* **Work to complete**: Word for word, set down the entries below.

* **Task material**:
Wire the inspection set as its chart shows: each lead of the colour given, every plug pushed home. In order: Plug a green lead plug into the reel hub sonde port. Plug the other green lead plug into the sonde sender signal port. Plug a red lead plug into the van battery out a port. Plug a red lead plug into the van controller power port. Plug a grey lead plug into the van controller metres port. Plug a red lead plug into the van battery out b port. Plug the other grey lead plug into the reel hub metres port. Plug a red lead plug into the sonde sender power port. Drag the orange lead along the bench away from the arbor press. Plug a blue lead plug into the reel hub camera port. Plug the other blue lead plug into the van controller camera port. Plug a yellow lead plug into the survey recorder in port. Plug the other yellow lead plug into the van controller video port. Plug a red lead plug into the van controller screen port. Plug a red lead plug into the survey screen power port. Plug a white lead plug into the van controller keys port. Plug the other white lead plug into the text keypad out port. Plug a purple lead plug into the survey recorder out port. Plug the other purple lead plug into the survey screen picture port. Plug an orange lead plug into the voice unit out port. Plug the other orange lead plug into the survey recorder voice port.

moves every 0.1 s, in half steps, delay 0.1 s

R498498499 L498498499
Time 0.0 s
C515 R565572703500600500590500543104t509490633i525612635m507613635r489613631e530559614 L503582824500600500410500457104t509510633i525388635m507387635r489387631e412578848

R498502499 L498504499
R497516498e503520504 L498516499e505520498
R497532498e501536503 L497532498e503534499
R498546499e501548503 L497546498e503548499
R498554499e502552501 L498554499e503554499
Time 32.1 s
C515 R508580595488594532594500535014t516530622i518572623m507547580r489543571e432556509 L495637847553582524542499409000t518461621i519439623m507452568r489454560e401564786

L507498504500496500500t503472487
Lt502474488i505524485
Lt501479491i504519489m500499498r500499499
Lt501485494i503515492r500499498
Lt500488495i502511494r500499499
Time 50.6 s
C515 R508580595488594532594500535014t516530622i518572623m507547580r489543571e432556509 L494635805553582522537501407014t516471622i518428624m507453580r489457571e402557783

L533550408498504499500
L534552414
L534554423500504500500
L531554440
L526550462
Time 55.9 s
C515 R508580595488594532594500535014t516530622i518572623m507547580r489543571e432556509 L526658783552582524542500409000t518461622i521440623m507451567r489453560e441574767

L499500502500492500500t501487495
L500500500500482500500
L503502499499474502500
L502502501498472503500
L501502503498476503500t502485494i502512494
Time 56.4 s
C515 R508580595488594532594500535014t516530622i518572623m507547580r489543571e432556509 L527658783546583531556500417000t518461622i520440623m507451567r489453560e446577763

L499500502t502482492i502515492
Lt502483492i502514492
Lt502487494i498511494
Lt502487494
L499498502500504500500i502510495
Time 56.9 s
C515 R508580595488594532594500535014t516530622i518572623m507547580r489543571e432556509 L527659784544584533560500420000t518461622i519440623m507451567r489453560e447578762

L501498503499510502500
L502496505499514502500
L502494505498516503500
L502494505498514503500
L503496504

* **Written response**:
Wire the inspection set as its chart shows: each lead of the colour given, every plug pushed home. In order: Plug a green lead plug into the reel hub sonde port. Plug the other green lead plug into the sonde sender signal port. Plug a red lead plug into the van battery out a port. Plug a red lead plug into the van controller power port. Plug a grey lead plug into the van controller metres port. Plug a red lead plug into the van battery out b port. Plug the other grey lead plug into the reel hub metres port. Plug a red lead plug into the sonde sender power port. Drag the orange lead along the bench away from the arbor press. Plug a blue lead plug into the reel hub camera port. Plug the other blue lead plug into the van controller camera port. Plug a yellow lead plug into the survey recorder in port. Plug the other yellow lead plug into the van controller video port. Plug a red lead plug into the van controller screen port. Plug a red lead plug into the survey screen power port. Plug a white lead plug into the van controller keys port. Plug the other white lead plug into the text keypad out port. Plug a purple lead plug into the survey recorder out port. Plug the other purple lead plug into the survey screen picture port. Plug an orange lead plug into the voice unit out port. Plug the other orange lead plug into the survey recorder voice port.

moves every 0.1 s, in half steps, delay 0.1 s

R498498499 L498498499
Time 0.0 s
C515 R565572703500600500590500543104t509490633i525612635m507613635r489613631e530559614 L503582824500600500410500457104t509510633i525388635m507387635r489387631e412578848

R498502499 L498504499
R497516498e503520504 L498516499e505520498
R497532498e501536503 L497532498e503534499
R498546499e501548503 L497546498e503548499
R498554499e502552501 L498554499e503554499
Time 32.1 s
C515 R508580595488594532594500535014t516530622i518572623m507547580r489543571e432556509 L495637847553582524542499409000t518461621i519439623m507452568r489454560e401564786

L507498504500496500500t503472487
Lt502474488i505524485
Lt501479491i504519489m500499498r500499499
Lt501485494i503515492r500499498
Lt500488495i502511494r500499499
Time 50.6 s
C515 R508580595488594532594500535014t516530622i518572623m507547580r489543571e432556509 L494635805553582522537501407014t516471622i518428624m507453580r489457571e402557783

L533550408498504499500
L534552414
L534554423500504500500
L531554440
L526550462
Time 55.9 s
C515 R508580595488594532594500535014t516530622i518572623m507547580r489543571e432556509 L526658783552582524542500409000t518461622i521440623m507451567r489453560e441574767

L499500502500492500500t501487495
L500500500500482500500
L503502499499474502500
L502502501498472503500
L501502503498476503500t502485494i502512494
Time 56.4 s
C515 R508580595488594532594500535014t516530622i518572623m507547580r489543571e432556509 L527658783546583531556500417000t518461622i520440623m507451567r489453560e446577763

L499500502t502482492i502515492
Lt502483492i502514492
Lt502487494i498511494
Lt502487494
L499498502500504500500i502510495
Time 56.9 s
C515 R508580595488594532594500535014t516530622i518572623m507547580r489543571e432556509 L527659784544584533560500420000t518461622i519440623m507451567r489453560e447578762

L501498503499510502500
L502496505499514502500
L502494505498516503500
L502494505498514503500
L503496504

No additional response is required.